One will enjoy the clear colour, taste, and aroma of sencha, the infused leaf tea. Yet the pleasure goes beyond just drinking the tea. Sencha is accompanied by a culture that has been cultivated with its consumption.
In China, during the Ming and Qing dynasties, drinking sencha became popular among the highly knowledgeable and the well-educated intellectuals, while deepening the knowledge of poetry, calligraphy and paintings.
In the early Edo period, sencha was accepted as an advanced imported culture in Japan and later came to be favoured among those who admired the intellectuals whom acquired Chinese culture. Sencha culture was popularized from the end of the Edo period to the middle of the Meiji period, where large-scale tea ceremonies were held in multiple tea rooms that also displayed works of art.
The favourite items for these ceremonies were “karamono” produced in China. With the opening of the country to foreign trade, traffic to increase imports of utensils from China escalated for the use of sencha tea ceremonies.

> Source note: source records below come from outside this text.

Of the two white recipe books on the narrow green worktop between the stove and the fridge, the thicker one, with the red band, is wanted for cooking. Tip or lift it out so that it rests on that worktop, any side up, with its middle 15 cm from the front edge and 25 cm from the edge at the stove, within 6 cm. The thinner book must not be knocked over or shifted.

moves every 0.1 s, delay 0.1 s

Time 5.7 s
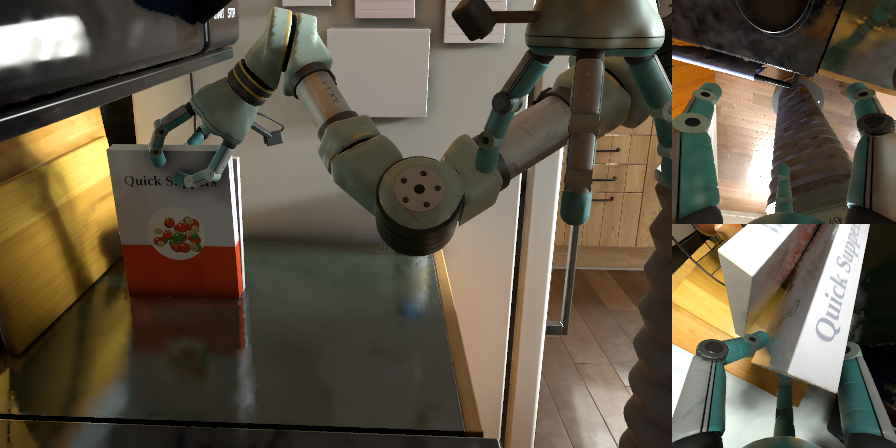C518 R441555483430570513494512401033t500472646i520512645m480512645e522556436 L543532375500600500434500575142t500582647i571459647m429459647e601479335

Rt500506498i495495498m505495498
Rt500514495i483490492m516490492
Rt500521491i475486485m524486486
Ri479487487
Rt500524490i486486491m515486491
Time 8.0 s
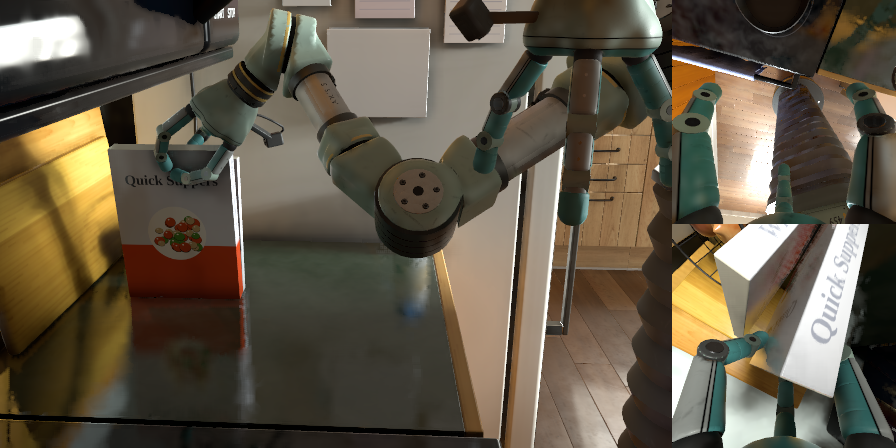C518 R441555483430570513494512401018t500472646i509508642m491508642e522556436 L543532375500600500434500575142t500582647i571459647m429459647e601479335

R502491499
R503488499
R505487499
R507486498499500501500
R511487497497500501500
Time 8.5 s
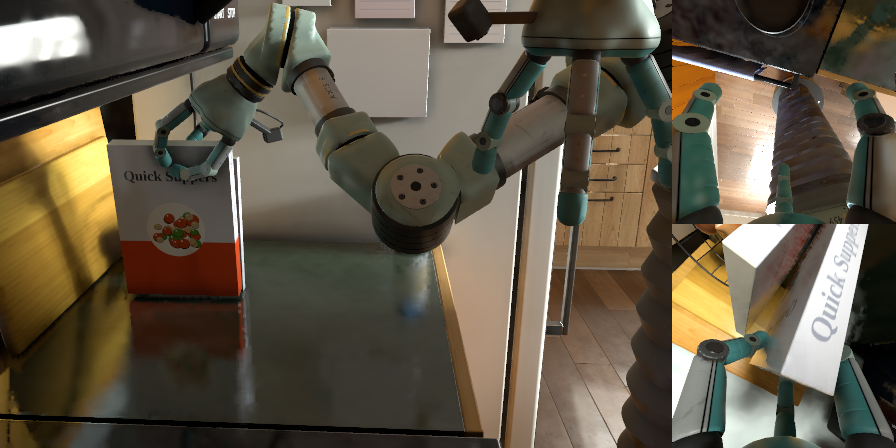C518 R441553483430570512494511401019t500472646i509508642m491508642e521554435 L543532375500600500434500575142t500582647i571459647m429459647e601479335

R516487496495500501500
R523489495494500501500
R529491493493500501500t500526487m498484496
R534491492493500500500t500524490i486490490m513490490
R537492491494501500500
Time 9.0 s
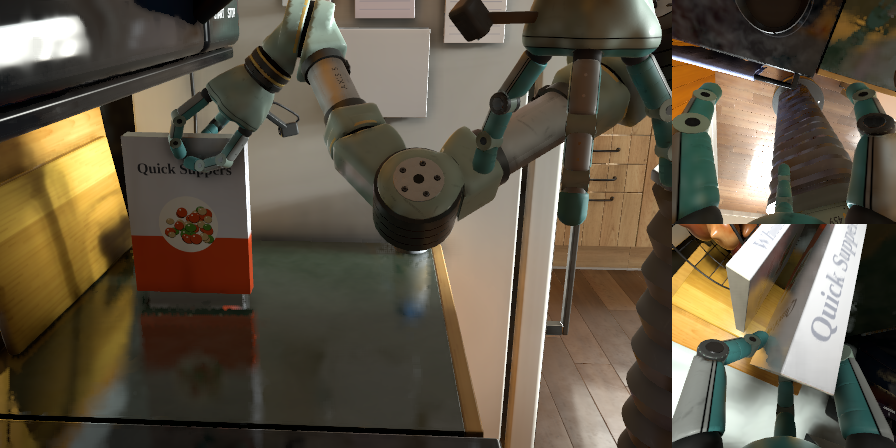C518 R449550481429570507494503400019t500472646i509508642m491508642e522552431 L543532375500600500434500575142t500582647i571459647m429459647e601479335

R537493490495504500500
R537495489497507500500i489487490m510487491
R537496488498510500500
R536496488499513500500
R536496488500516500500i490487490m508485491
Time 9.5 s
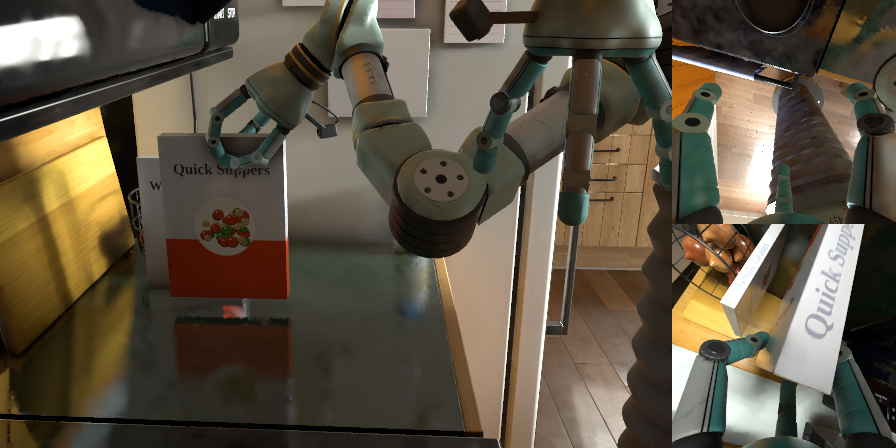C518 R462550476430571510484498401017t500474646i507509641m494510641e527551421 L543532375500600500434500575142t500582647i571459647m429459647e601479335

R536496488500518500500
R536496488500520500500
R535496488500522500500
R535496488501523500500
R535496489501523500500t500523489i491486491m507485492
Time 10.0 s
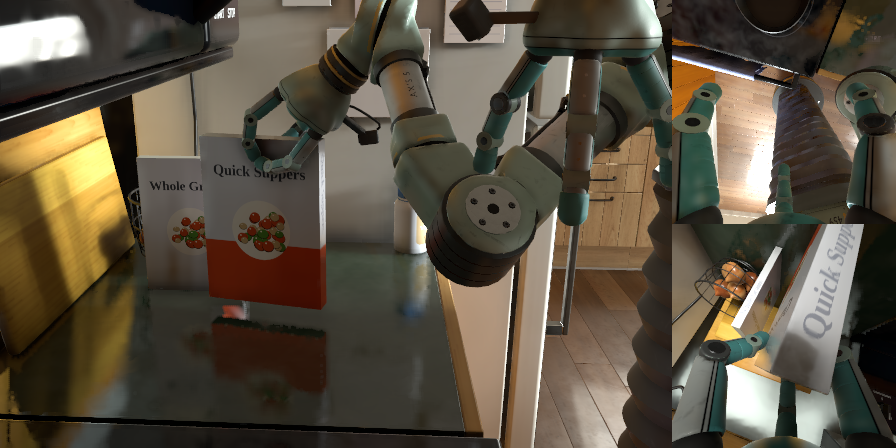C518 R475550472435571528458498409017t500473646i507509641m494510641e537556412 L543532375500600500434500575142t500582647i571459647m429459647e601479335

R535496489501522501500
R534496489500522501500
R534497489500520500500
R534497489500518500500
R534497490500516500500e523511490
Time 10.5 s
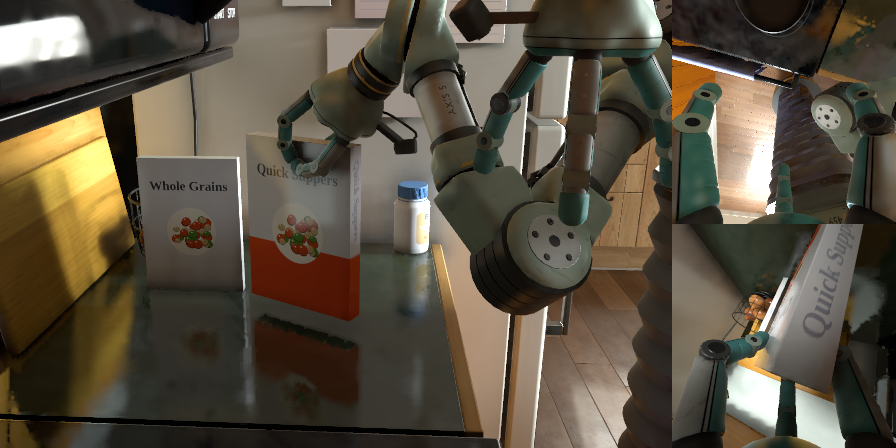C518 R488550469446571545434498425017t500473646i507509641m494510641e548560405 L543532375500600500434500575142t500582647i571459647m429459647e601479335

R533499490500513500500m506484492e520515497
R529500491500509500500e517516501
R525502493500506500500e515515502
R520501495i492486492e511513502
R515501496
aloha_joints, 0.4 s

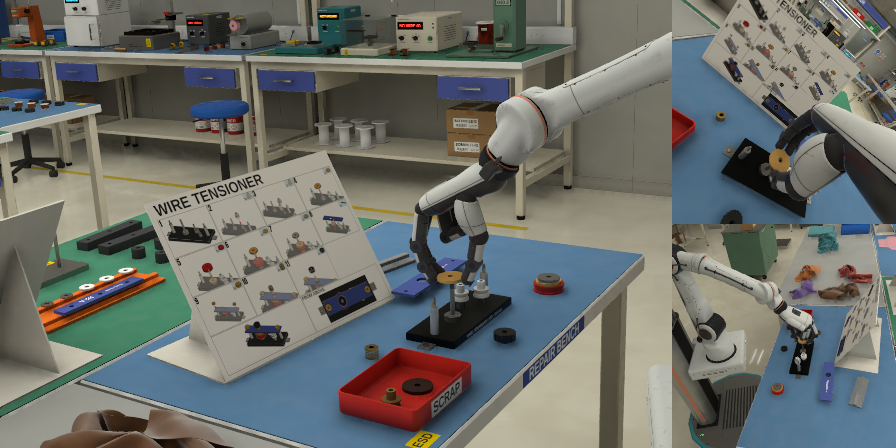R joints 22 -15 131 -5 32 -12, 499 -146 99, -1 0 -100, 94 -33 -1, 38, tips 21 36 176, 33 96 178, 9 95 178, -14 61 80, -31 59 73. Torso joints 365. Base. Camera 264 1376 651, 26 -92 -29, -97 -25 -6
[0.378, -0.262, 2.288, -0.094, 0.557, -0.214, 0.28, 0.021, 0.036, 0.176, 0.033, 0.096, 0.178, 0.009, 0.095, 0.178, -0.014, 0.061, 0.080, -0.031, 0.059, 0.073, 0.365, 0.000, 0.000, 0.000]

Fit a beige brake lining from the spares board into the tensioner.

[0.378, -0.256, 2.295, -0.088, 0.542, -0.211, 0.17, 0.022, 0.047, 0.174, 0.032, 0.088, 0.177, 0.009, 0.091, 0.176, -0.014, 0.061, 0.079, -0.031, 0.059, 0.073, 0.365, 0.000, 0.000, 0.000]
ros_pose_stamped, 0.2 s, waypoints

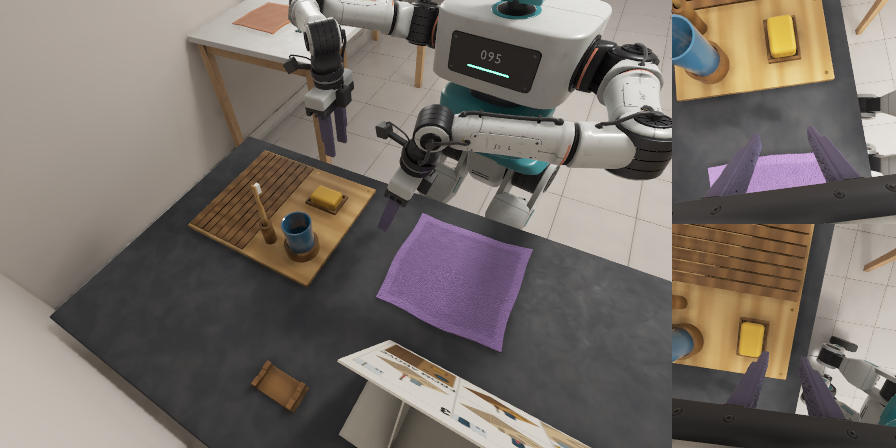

This exhibition features sencha tea ceremonies from the end of the Edo period to the middle of the Meiji period and introduces a fascinating range of sencha utensils. The exhibition includes fourteen works on display for the first time, such as the gurindama (globe-shaped) teapot. We hope our visitors will enjoy the world of cultivated by those who admired the intellectual culture of the Ming and Qing dynasties in China.